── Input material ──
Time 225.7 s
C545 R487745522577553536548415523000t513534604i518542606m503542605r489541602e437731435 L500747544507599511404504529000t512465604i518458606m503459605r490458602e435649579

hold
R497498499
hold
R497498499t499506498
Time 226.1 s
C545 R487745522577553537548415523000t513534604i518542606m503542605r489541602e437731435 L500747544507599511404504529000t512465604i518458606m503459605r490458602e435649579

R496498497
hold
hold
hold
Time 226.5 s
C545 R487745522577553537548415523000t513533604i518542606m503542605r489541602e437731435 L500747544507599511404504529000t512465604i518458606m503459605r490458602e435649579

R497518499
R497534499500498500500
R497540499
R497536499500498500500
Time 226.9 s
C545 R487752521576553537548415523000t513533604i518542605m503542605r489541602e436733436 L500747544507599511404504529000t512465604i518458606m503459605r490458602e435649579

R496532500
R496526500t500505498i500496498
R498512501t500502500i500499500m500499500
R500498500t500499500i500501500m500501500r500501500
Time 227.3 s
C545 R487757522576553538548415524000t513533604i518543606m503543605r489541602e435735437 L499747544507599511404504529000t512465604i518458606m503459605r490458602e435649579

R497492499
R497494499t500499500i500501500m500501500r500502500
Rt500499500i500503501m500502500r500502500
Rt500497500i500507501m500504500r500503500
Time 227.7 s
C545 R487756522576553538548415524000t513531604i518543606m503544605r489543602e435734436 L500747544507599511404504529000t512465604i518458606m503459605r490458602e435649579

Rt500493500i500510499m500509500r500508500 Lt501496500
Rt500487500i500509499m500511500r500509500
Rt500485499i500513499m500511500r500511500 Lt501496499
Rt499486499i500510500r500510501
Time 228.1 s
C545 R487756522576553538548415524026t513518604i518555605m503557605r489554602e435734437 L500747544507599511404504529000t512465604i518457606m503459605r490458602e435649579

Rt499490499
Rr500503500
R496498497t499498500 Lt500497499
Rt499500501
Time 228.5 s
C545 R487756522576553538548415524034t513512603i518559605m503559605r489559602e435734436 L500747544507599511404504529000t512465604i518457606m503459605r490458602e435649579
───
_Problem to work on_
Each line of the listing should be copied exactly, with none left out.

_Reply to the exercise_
Time 225.7 s
C545 R487745522577553536548415523000t513534604i518542606m503542605r489541602e437731435 L500747544507599511404504529000t512465604i518458606m503459605r490458602e435649579

hold
R497498499
hold
R497498499t499506498
Time 226.1 s
C545 R487745522577553537548415523000t513534604i518542606m503542605r489541602e437731435 L500747544507599511404504529000t512465604i518458606m503459605r490458602e435649579

R496498497
hold
hold
hold
Time 226.5 s
C545 R487745522577553537548415523000t513533604i518542606m503542605r489541602e437731435 L500747544507599511404504529000t512465604i518458606m503459605r490458602e435649579

R497518499
R497534499500498500500
R497540499
R497536499500498500500
Time 226.9 s
C545 R487752521576553537548415523000t513533604i518542605m503542605r489541602e436733436 L500747544507599511404504529000t512465604i518458606m503459605r490458602e435649579

R496532500
R496526500t500505498i500496498
R498512501t500502500i500499500m500499500
R500498500t500499500i500501500m500501500r500501500
Time 227.3 s
C545 R487757522576553538548415524000t513533604i518543606m503543605r489541602e435735437 L499747544507599511404504529000t512465604i518458606m503459605r490458602e435649579

R497492499
R497494499t500499500i500501500m500501500r500502500
Rt500499500i500503501m500502500r500502500
Rt500497500i500507501m500504500r500503500
Time 227.7 s
C545 R487756522576553538548415524000t513531604i518543606m503544605r489543602e435734436 L500747544507599511404504529000t512465604i518458606m503459605r490458602e435649579

Rt500493500i500510499m500509500r500508500 Lt501496500
Rt500487500i500509499m500511500r500509500
Rt500485499i500513499m500511500r500511500 Lt501496499
Rt499486499i500510500r500510501
Time 228.1 s
C545 R487756522576553538548415524026t513518604i518555605m503557605r489554602e435734437 L500747544507599511404504529000t512465604i518457606m503459605r490458602e435649579

Rt499490499
Rr500503500
R496498497t499498500 Lt500497499
Rt499500501
Time 228.5 s
C545 R487756522576553538548415524034t513512603i518559605m503559605r489559602e435734436 L500747544507599511404504529000t512465604i518457606m503459605r490458602e435649579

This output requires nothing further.